Normally, only one version of each clip is exported…. or are you looking for Target mode? or…
I guess I don’t understand what you’re trying to do.
jPo
“I always pass on free advice — its never of any use to me” Oscar Wilde.
-
Michael Holmes
August 20, 2012 at 8:27 pmI have one clip which includes eight different close-up shots of band members.
The camera never stopped rolling……shot one close-up, panned/zoomed, shot another, etc.Each closeup needs to be graded differently.
If I send the entire clip to Resolve (FCP X round-trip), I will need to create 8 different versions (one for each closeup) and then XML out 8 times to FCP X…….unless there is a way I don’t know about for doing it in one export.I was hoping there is a simpler workflow for handling this. If the cam had been switched off/on between each close-up, I could round-trip 8 clips to Resolve, grade each differently, then round-trip the 8 back at one time. But, it is one clip, not 8.
Let me know if I am still not clear on the problem and I will give it another try.
-
John Young
August 20, 2012 at 8:33 pmHow about working the whole clip eight different ways (one for each section) then using opacity to blend all 8 into one seamless clip.
What you are wanting to do is totally doable. I think it is just a matter of controlling the transition from one graded section to the next.
John
-
Michael Holmes
August 20, 2012 at 9:11 pmI don’t need the transitions, John. The pan/zooms won’t be used, just the individual close-ups.
Can you please give me a page number in the new Resolve 9 manual where it discusses simultaneously using different grades in different segments of a single clip?
-
Peter Chamberlain
August 21, 2012 at 1:51 amHi Michael, in Resolve every grade is applied based on its source clip and we use timecode and other items like Reel name or File name to separate similar timecodes. In your case there is one clip so it gets one grade. This is ideal for many situations but clearly when you have one long clip you need to apply different grades. The way to do this is with grade versions.
You can split the clips in a number of ways to make separate clips, scene cut or manual split or XML, but ultimately by making a ‘version’ of the grade for each section of the clip will permit multiple grades for the one source clip. Leave the wanted version for each section active and render all the clips. The render should create one clip per section each with the correct version.
Peter
-
Joseph Owens
August 21, 2012 at 3:58 pmSo you must be sending the continuous camera original to Resolve as a single clip… I am not clear if you are attempting to razor the original in FCX or not and sending an XML to Resolve.

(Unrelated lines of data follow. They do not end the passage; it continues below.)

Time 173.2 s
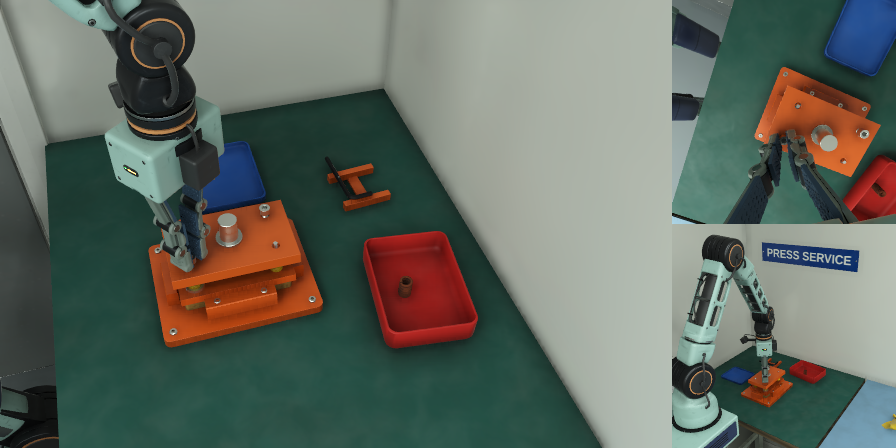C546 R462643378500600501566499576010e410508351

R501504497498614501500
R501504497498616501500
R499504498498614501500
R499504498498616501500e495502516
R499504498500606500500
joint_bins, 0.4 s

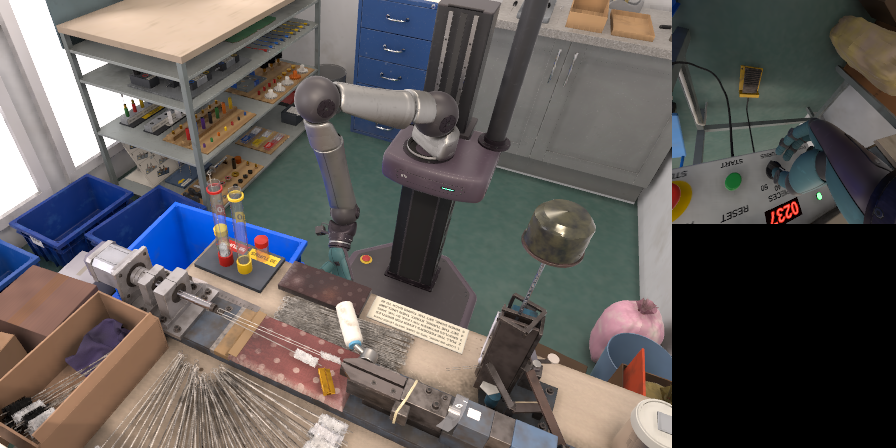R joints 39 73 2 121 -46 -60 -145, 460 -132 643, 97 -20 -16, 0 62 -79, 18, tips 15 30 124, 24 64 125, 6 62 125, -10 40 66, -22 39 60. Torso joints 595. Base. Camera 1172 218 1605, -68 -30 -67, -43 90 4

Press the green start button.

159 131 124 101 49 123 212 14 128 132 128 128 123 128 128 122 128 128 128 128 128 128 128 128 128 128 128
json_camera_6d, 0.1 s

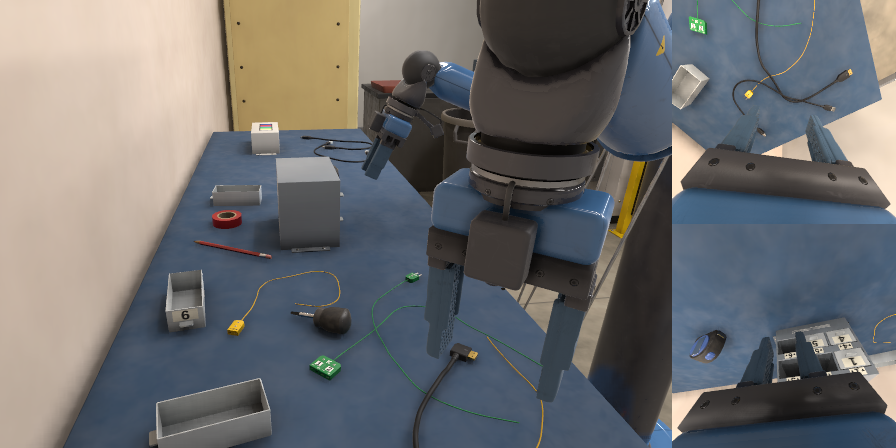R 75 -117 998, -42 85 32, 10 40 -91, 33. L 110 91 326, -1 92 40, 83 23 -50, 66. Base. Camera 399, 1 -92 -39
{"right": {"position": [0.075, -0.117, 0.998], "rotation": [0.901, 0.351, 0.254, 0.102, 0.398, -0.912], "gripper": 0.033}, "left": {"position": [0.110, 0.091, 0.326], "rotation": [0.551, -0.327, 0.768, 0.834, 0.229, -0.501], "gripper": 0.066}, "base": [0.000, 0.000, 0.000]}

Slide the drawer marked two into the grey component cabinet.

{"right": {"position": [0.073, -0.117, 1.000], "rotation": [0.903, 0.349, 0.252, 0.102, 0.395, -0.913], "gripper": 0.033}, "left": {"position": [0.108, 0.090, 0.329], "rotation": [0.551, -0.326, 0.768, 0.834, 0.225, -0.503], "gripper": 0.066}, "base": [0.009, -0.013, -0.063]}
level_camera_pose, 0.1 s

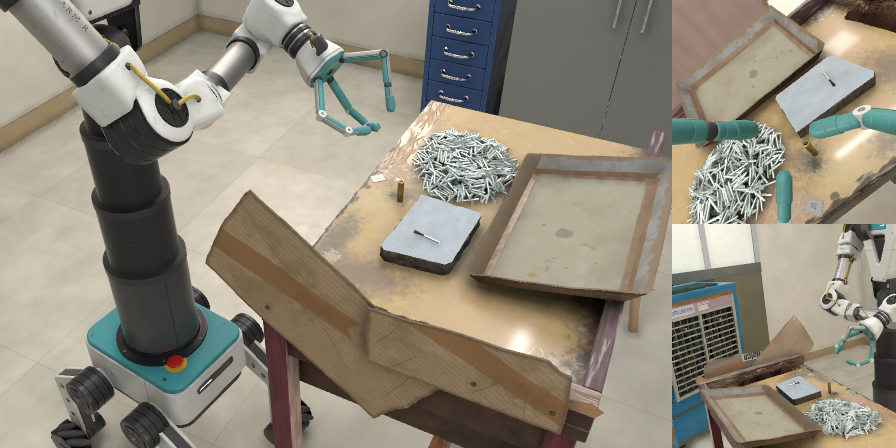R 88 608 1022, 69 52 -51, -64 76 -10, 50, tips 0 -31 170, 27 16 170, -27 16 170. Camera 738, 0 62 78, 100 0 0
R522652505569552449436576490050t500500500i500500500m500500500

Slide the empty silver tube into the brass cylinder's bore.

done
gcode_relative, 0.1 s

As an XML-flow project, you should be seeing two sequences in the Conform page. The Master Timeline contains all the source media as it exists in the Source Bin, uncut. There should also be a “cut” sequence, which would contain all your razor “notches” (what we used to call an event boundary in Renaissance, etc.). Opening the cut sequence in the COLOR page should still have those boundaries, but because the source clip is the same for all the events, they will be linked. You can break the grouping and grade them all individually as if they were independent clips at that point, and render them out so that they behave like independent clips (which they will be, in Source mode). You do also have the option of creating razor cuts on the timeline in the Conform page, which still need to be unlinked, or as has been suggested a number of times, remote or local versions.
If you only have a master timeline in Resolve, you can create a new sequence, which will be a clone of the Master Timeline, and the new one will be editable, as the Master Timeline is not.
There is absolutely no need to render multiple versions of the source clip to realize different treatments of the media within that single clip. Keyframes would also be an option, if you want to keep the entire clip intact as a single entity.
jPo
“I always pass on free advice — its never of any use to me” Oscar Wilde.